Parte prima: introduzione - Capitolo 1: L’ordinamento giuridico e il diritto costituzionale

1. Le regole del diritto

Ubi societas ibi ius - Qualunque organizzazione sociale costituisce un ordinamento giuridico. Un'organizzazione, per essere tale, ha bisogno di un complesso di regole che ne disciplinano la vita e l'attività. Le regole costituiscono il diritto di una determinata organizzazione. Considerate nel loro insieme, formano appunto un ordinamento giuridico.

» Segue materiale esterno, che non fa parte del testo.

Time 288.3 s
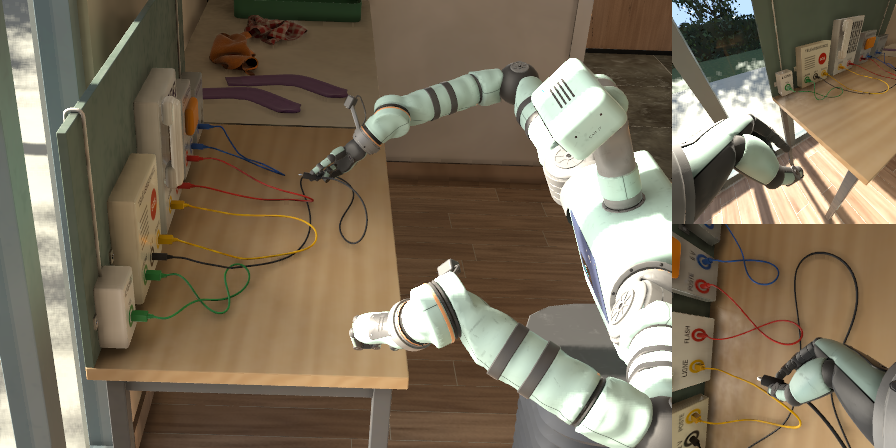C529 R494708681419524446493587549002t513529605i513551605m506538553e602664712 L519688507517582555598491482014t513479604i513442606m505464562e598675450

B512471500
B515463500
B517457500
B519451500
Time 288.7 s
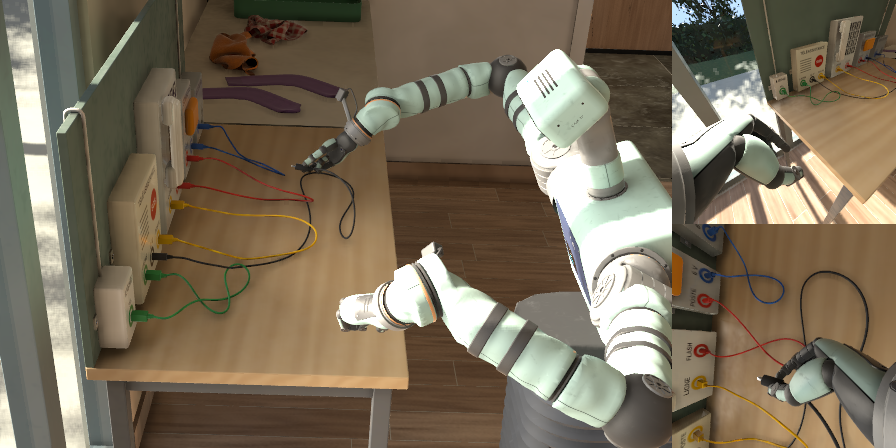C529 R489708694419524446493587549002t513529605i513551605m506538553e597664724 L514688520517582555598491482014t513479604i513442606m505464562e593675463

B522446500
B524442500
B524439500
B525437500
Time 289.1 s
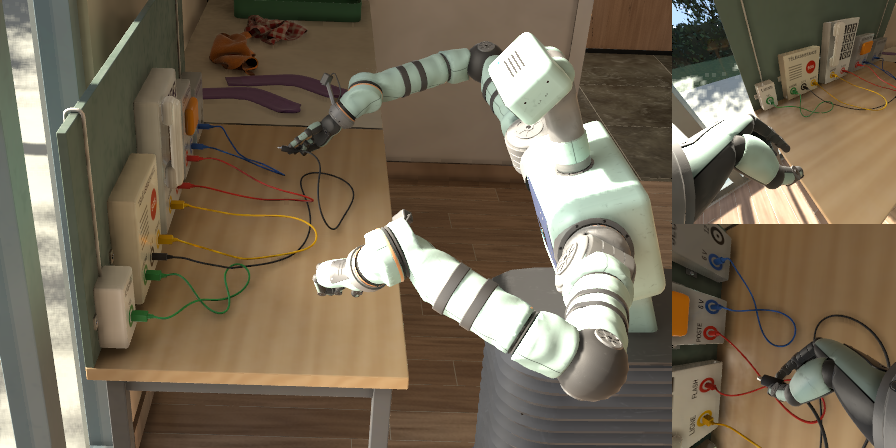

Le regole del diritto si distinguono dalle altre regole (religiose, etiche, di costume, anch’esse volte a prescrivere comportamenti, a dire quello che si deve fare e quello che non si può fare), mentre le regole etiche e religiose sono volte a perseguire la perfezione individuale o la salvezza dell'anima. Le regole giuridiche regolano direttamente i rapporti fra i soggetti di un'organizzazione sociale, definiscono i confini dei rispettivi interessi, individuano e proteggono beni o valori ad essi comuni. Inoltre, mentre le regole non giuridiche impongono solo doveri, le regole giuridiche, accanto ai doveri, tutelano i diritti dei consociati.

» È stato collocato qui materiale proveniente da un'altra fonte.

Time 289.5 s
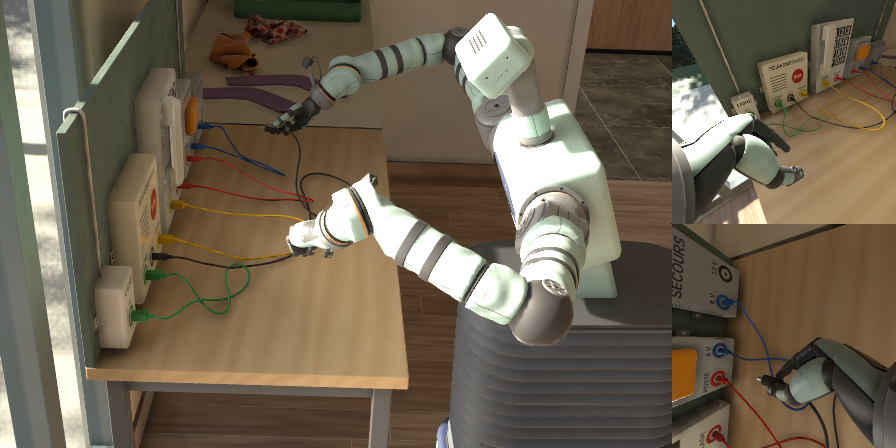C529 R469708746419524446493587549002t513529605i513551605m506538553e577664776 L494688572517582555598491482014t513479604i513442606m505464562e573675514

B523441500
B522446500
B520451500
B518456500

Rapporto giuridico - Siamo in presenza di norme giuridiche allorché si instaura un rapporto fra due o più soggetti che, sulla base di una regola comune (il diritto oggettivo), imposta da altri soggetti, da luogo a vincoli reciproci. Tali vincoli determinano in capo ad un soggetto situazioni giuridiche favorevoli o di vantaggio (genericamente definibili diritti in senso oggettivo), mentre in capo ad altri determinano il sorgere di corrispondenti situazioni giuridiche non favorevoli o di svantaggio (genericamente definibili obblighi o doveri).

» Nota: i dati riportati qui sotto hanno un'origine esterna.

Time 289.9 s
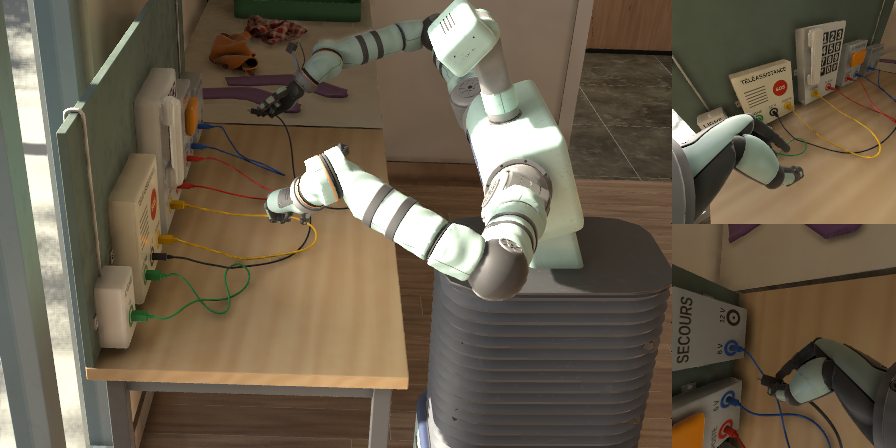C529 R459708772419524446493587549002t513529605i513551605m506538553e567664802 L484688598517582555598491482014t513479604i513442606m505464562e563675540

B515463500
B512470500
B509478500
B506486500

Pluralità degli ordinamenti giuridici - Ne deriva che il diritto non è monopolio di alcuna organizzazione (neanche dello Stato), ma inerisce a qualunque organizzazione: questa è la teoria della pluralità degli ordinamenti giuridici (es. comunità internazionale, retta dal diritto internazionale; confessioni religiose, rette dal diritto canonico nel caso della Chiesa cattolica; imprese commerciali; associazioni sportive nelle quali le persone si organizzano).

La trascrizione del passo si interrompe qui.